At the Republican National Convention, there were many stories of Black and Hispanic Americans overcoming odds to be successful. Good for them! But that doesn’t mean that everyone can. (Many had parents who taught them about the value of hard work and education.)
Isabel Wilkerson in her very powerful and painful book, Caste, The Origins of our Discontent, explains why Black Americans grew up not seeing the same path. Jim Crow laws limited any upward mobility. Any job above menial labor was closed to them, even in the North. Where there were opportunities, they were paid less.
It was the Indians who recognized that Blacks had been relegated to the same caste as their Untouchables (now called the Dalits). Like the Untouchables, Black Americans were prohibited from mixing with whites, from marrying outside of their race, were given inferior facilities and education, were required to treat whites with deference, while whites were expected to treat them as inferiors. One legislator stated that their goal was to make sure that “the lowest white person was higher than the highest black person.” Through a reign of terror, such as lynchings, false arrests, and harassment they kept Black Americans in fear. They passed discriminatory laws that prevented Black Americans from being successful. Sadly, the police were called upon to enforce these racist laws.
The Nazis were so impressed by the Jim Crow laws that they implemented some to oppress the Jews. Before the Final Solution, they followed American’s blueprint, taking away job opportunities, wealth, and confining Jews to the ghetto… sound familiar?
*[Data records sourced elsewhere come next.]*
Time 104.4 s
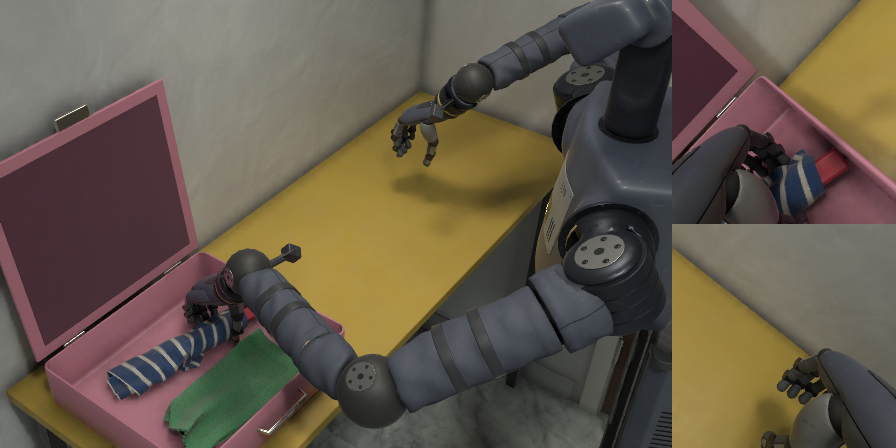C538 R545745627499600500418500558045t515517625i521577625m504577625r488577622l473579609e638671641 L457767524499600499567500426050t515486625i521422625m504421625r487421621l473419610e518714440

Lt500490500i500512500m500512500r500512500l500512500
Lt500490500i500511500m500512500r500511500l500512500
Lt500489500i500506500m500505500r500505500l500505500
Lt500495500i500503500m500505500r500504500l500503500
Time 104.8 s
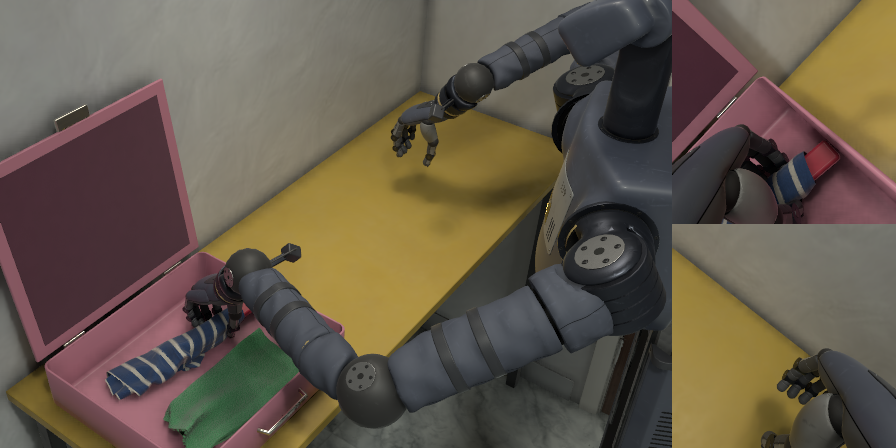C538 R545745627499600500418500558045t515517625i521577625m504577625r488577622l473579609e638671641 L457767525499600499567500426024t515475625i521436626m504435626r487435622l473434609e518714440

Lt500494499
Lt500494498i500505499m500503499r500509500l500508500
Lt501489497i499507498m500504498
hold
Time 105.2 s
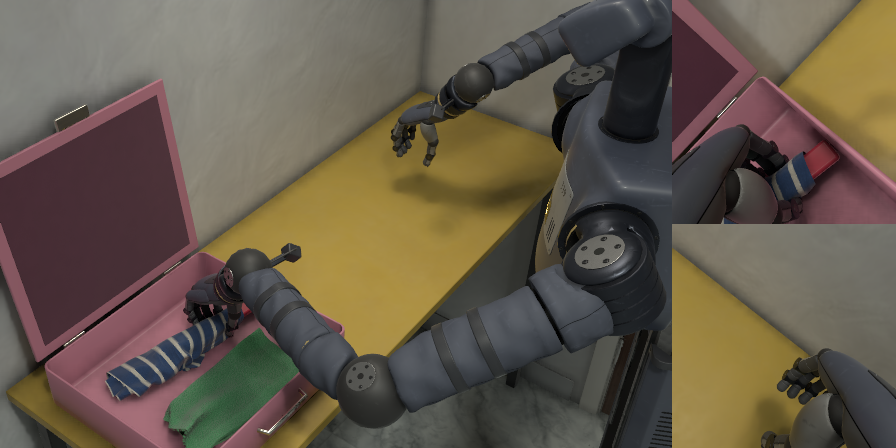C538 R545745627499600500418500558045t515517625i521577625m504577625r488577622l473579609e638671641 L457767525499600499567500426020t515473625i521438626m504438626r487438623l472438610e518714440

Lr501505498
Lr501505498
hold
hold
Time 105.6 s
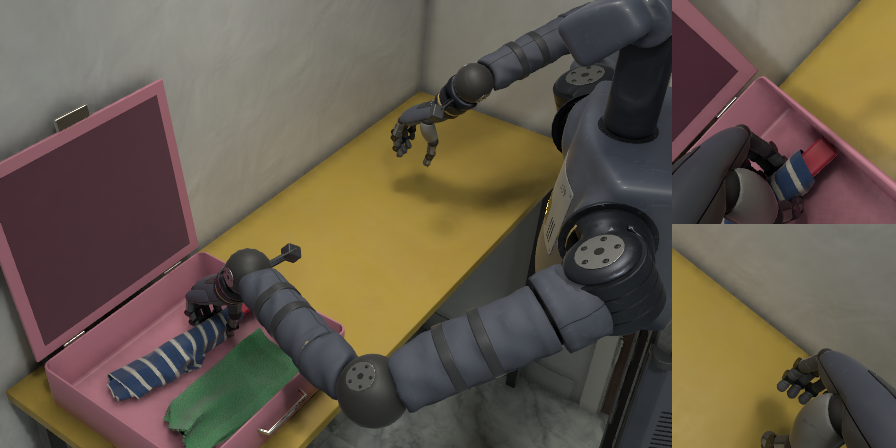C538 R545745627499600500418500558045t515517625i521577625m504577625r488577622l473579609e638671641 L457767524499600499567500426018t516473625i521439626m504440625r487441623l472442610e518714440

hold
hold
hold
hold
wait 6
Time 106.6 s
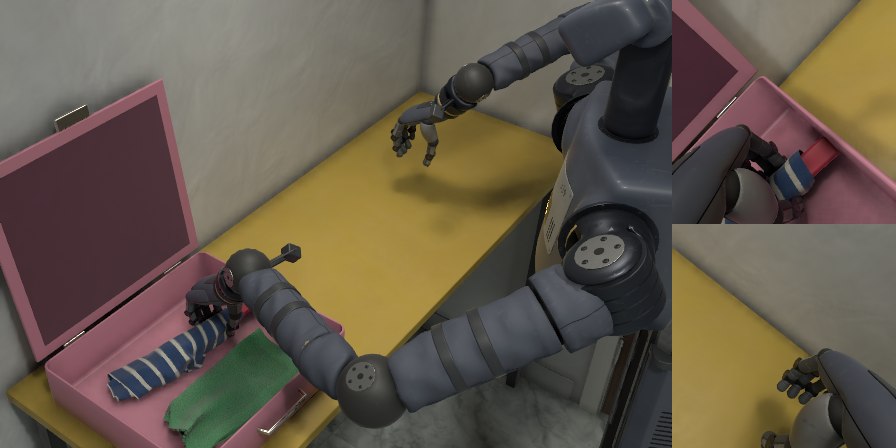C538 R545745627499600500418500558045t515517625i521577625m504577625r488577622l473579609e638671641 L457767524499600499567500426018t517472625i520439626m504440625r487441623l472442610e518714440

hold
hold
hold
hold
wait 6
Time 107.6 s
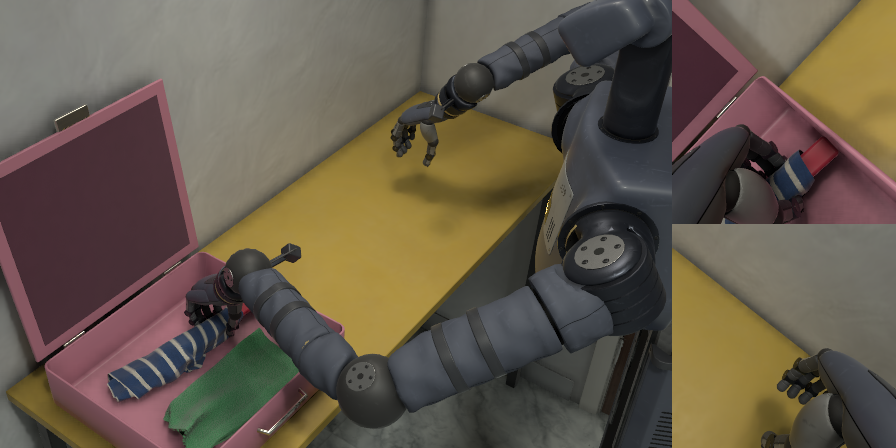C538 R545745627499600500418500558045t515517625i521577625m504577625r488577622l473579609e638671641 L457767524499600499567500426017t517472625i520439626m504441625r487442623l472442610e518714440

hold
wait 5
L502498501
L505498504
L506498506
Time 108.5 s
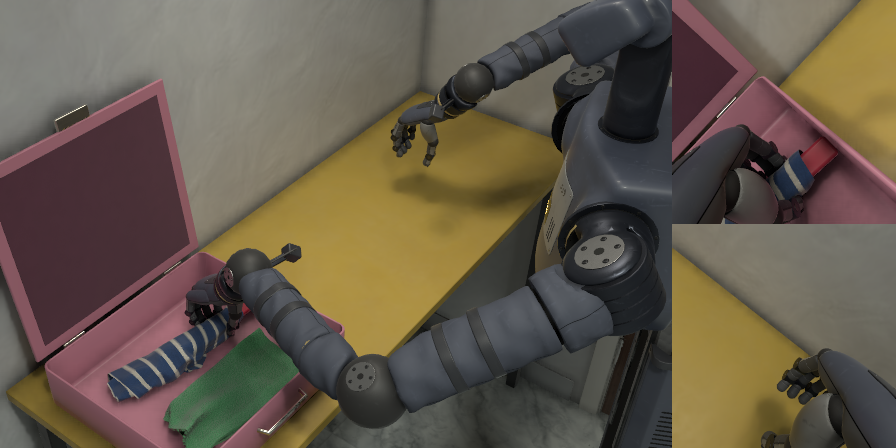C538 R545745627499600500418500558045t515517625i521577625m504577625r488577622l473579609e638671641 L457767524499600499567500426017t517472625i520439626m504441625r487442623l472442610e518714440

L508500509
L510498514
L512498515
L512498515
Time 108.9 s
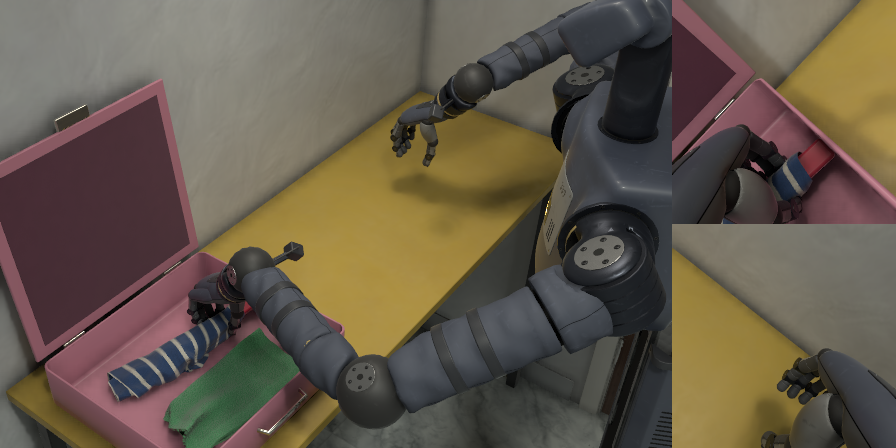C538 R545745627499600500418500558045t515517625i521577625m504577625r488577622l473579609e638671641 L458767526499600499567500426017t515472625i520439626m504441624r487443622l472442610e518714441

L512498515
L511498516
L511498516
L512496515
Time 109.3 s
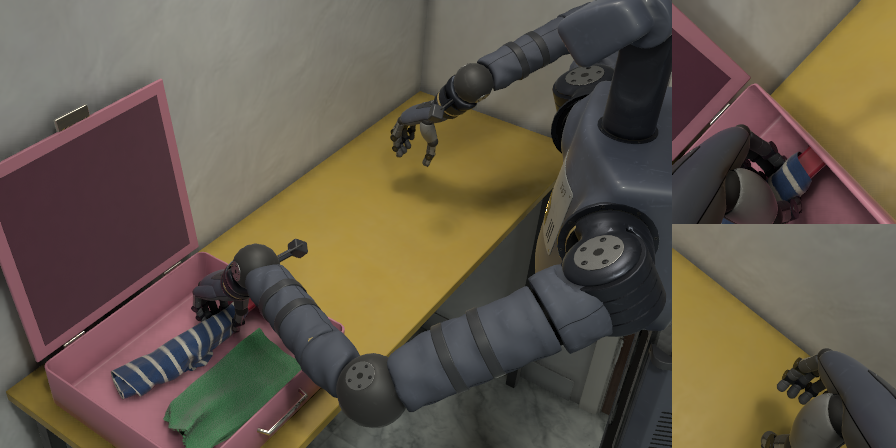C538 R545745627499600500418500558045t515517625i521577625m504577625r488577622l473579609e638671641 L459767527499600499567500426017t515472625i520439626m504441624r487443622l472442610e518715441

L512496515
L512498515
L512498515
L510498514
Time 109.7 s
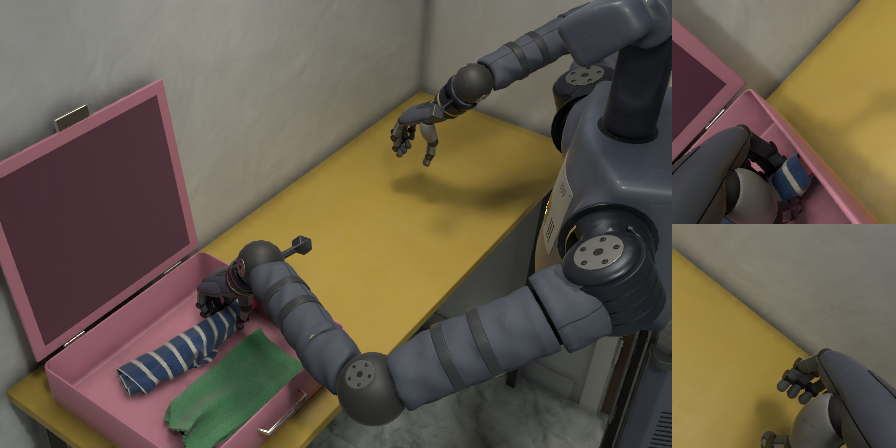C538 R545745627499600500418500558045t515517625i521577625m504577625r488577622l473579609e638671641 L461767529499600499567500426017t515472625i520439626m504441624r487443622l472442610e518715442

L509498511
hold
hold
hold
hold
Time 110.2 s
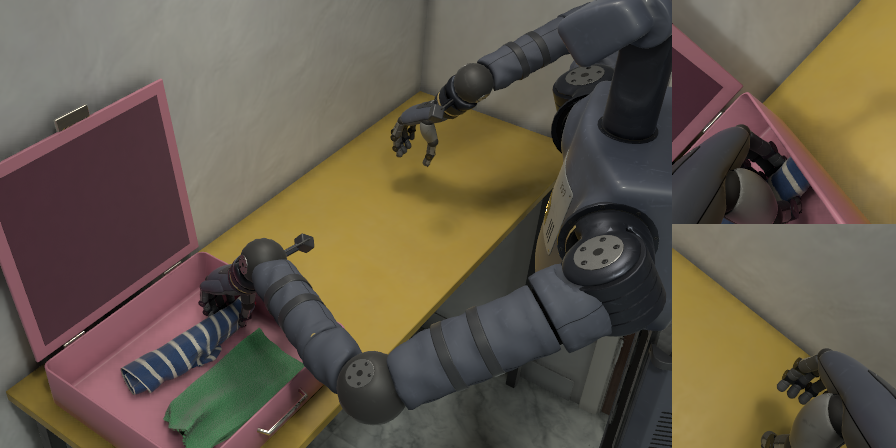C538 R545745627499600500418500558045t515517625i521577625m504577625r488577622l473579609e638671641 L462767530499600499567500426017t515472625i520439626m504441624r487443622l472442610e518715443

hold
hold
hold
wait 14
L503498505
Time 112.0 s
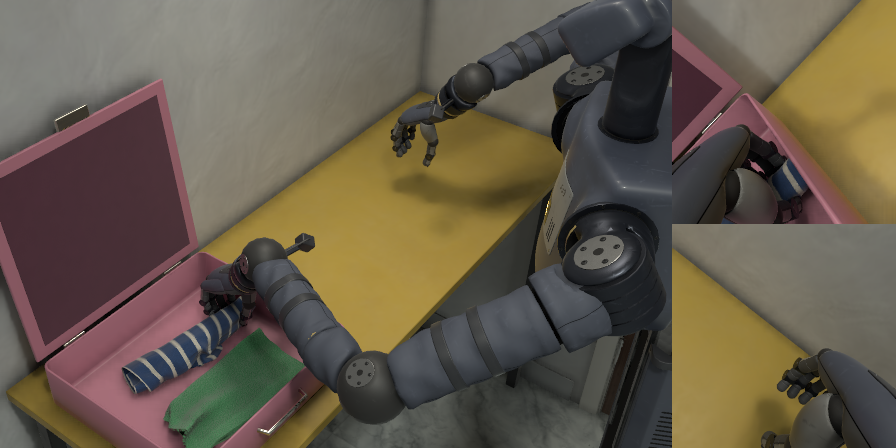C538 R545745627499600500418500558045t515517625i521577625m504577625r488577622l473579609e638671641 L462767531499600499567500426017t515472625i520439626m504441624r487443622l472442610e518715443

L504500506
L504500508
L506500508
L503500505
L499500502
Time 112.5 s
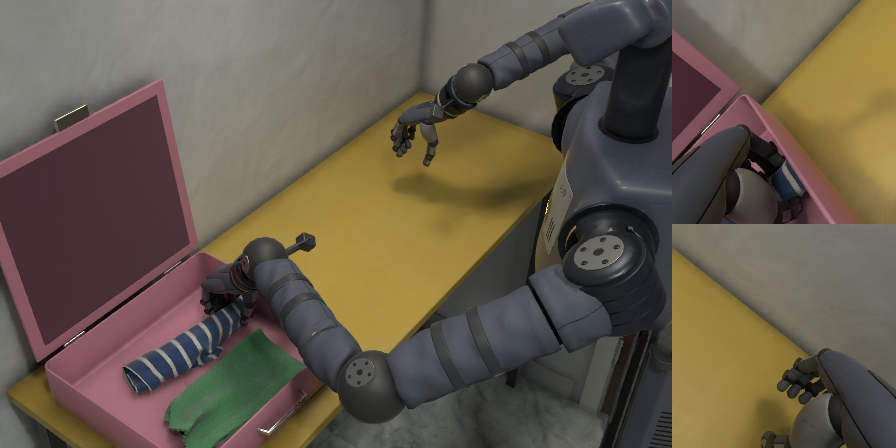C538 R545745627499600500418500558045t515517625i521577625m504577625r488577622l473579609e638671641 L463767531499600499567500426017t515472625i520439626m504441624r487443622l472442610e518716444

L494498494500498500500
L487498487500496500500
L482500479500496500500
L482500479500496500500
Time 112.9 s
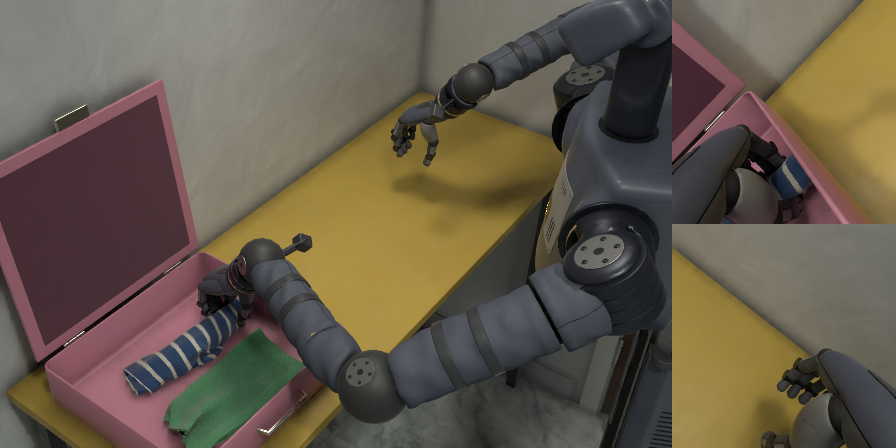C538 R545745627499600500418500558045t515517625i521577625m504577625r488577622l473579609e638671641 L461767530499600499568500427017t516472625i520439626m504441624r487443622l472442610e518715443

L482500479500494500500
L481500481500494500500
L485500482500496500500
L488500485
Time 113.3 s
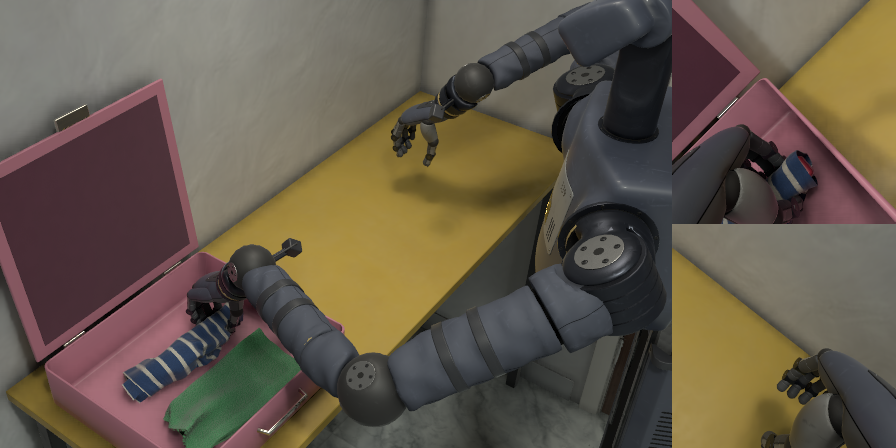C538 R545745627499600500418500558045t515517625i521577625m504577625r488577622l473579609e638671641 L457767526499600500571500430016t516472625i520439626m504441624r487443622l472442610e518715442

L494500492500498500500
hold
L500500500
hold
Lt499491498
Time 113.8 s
I urge you to take the few minutes to watch “the race.” Watch how some of the students saw that it was fruitless to race, other students wanted to win regardless of their advantages, and others tried to be supportive. https://www.youtube.com/watch?v=4K5fbQ1-zps
There is a phenomenon in Psychology called Learned Helplessness. Learned Helplessness happens when animals or people who continue to be thwarted eventually “give up” and do not see an opportunity even when it is presented to them. In a typical human experiment, participants were exposed to loud, unpleasant noises and told to “press the lever” to stop the sound. Half of the participants had levers that worked and the other half had levers that did not work. All participants in the latter group gave up pressing the lever; even when they were given a second session (and the lever worked). The participants had learned that it didn’t matter what they did, so they quit trying.
Imagine what it is like to be told that it doesn’t matter what you do, you will be treated differently, not only from your experience but by your parents’ experiences and their parents’ experiences. Despite the elimination of Jim Crow laws, ubiquitous cell phones capture discrimination and harassment against Black Americans even today.
I am impressed by anyone who can “make it” through the system. But we must remember that we can only build ourselves up by our bootstraps if we are given boots.
Angela Rieck, a Caroline County native, received her PhD in Mathematical Psychology from the University of Maryland and worked as a scientist at Bell Labs, and other high-tech companies in New Jersey before retiring as a corporate executive. Angela and her dogs divide their time between St Michaels and Key West Florida. Her daughter lives and works in New York City.
Gretchen F Stroh says
That youtube video is stunning, and clearly demonstrates “white privilege” in action, the things we take for granted.